Equality-encoded Bitmaps

The example above shows a set of equality-encoded bitmaps, where each row—each trait—is a bitmap indicating which animals have that trait. Although it’s a fairly simple concept, equality-encoding can be pretty powerful. Because it lets us represent everything as a boolean relationship (i.e. a manatee has wings: yes/no), we can perform all sorts of bitwise operations on the data.

The next diagram shows how we find all animals that are air-breathing invertebrates by performing a logical AND on the Invertebrate and Breathes Air bitmaps. Based on our sample data, we can see that the Banana Slug, Garden Snail, and Wheel Bug all have both of those traits.

Bitwise Intersection example Bitwise Intersection of two traits

You can get pretty far with equality-encoded bitmaps, but what about cases where a boolean value doesn’t best represent the original data? What if we want to add a trait called Captivity which represents the total number of specimens that are currently held in captivity, and we want to perform queries filtered by those values? (As you probably suspect, the values that we use for Captivity in the examples below are completely made up, but they help demonstrate the concepts.)

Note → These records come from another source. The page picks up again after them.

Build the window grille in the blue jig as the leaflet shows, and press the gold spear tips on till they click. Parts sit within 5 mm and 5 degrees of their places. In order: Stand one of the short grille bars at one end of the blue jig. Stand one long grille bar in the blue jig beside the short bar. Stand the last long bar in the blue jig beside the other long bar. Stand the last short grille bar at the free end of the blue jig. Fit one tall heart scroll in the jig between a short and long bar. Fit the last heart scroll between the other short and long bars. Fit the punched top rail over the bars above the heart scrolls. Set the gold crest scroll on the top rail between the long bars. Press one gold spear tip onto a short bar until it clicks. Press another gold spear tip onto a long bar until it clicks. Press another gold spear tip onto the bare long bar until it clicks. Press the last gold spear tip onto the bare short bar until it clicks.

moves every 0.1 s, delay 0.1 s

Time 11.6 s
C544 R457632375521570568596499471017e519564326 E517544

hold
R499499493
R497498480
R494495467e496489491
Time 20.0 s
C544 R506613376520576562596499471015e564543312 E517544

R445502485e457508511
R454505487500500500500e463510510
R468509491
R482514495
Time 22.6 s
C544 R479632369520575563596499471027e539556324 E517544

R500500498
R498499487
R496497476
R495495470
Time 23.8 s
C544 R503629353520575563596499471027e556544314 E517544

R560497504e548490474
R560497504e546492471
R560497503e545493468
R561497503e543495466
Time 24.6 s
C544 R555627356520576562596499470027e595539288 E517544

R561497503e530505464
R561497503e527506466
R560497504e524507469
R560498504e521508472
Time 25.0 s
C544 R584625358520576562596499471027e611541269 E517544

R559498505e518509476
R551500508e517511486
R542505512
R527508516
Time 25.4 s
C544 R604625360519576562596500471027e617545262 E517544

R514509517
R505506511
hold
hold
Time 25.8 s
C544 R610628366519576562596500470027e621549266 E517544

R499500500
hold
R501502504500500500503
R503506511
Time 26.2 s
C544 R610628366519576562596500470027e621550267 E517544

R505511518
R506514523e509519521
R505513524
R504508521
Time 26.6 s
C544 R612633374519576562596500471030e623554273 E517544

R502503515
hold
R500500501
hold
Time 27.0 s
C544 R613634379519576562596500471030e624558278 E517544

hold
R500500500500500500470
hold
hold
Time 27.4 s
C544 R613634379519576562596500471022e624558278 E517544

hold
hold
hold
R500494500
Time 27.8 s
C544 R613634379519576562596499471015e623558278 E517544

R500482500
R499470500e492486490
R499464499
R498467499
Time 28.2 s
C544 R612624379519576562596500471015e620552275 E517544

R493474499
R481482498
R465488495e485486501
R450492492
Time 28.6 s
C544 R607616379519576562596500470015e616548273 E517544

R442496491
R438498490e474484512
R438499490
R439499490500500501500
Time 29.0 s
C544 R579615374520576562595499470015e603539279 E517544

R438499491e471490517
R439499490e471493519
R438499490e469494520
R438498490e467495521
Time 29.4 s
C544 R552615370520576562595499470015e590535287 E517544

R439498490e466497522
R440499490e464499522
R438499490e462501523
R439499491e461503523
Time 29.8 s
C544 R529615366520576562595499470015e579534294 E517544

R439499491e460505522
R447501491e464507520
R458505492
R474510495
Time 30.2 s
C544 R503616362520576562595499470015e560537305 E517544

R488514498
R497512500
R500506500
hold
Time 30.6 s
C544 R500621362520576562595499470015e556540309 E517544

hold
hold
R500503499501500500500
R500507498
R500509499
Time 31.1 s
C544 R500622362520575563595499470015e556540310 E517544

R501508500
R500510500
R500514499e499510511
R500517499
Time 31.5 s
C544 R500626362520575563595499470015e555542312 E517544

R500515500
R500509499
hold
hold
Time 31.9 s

Given what we know about equality-encoded bitmaps, there are a couple of (admittedly naive) approaches that we could take. One approach would be to create a trait (bitmap) for every possible Captivity value, like this:

Captivity Counts as individual bitmaps Captivity Counts represented as individual bitmaps

This approach is ok, but it has a couple of limitations. First, it’s not very efficient. Depending on the cardinality, you may need to create a lot of bitmaps to represent all possible values. Second, if you want to filter your query by a range of Captivity values, you’ll have to perform an OR operation against every possible value in your range. In order to know which animals have fewer than 100 specimens in captivity, your query needs to perform something like (Captivity=99 OR Captivity=98 OR Captivity=97 OR …). You get the idea.

Instead of representing every possible value as a unique bitmap, another approach is to create buckets of Captivity ranges. In that case, you might have something like this:

Captivity Counts as buckets Captivity Counts represented as buckets

One benefit to this approach is that it’s a bit more efficient. It’s also easier to query because you don’t have to construct a Union of multiple bitmaps in order to represent a range of values. The downside is that it’s not as granular; by transforming 47 into the bucket 0-99, you are losing information.

Either of those approaches are perfectly valid solutions to some problems, but for cases where cardinality is extremely high and losing information is not acceptable, we need another way to represent non-boolean values. And we need to do it in such a way that we can perform queries on ranges of values without writing really large and cumbersome OR operations. For that, let’s talk about range-encoded bitmaps and how they avoid some of the problems that we ran into with the previous approaches.

Range-Encoded Bitmaps

First, let’s take our example above and see what it looks like if we use range-encoded bitmaps.

Captivity Counts as Range-Encoded bitmaps Captivity Counts as Range-Encoded bitmaps

Representing a value with range-encoded bitmaps is similar to what we did with equality-encoding, but instead of just setting the bit that corresponds to a specific value, we also set a bit for every value greater than the actual value. For example, because there are 14 Koala Bears in capitivity, we set the bit in bitmap 14 as well as bitmaps 15, 16, 17, etc. Instead of a bitmap representing all the animals with a specific captivity count, a bitmap now represents all of the animals with a captivity count up to and including that amount.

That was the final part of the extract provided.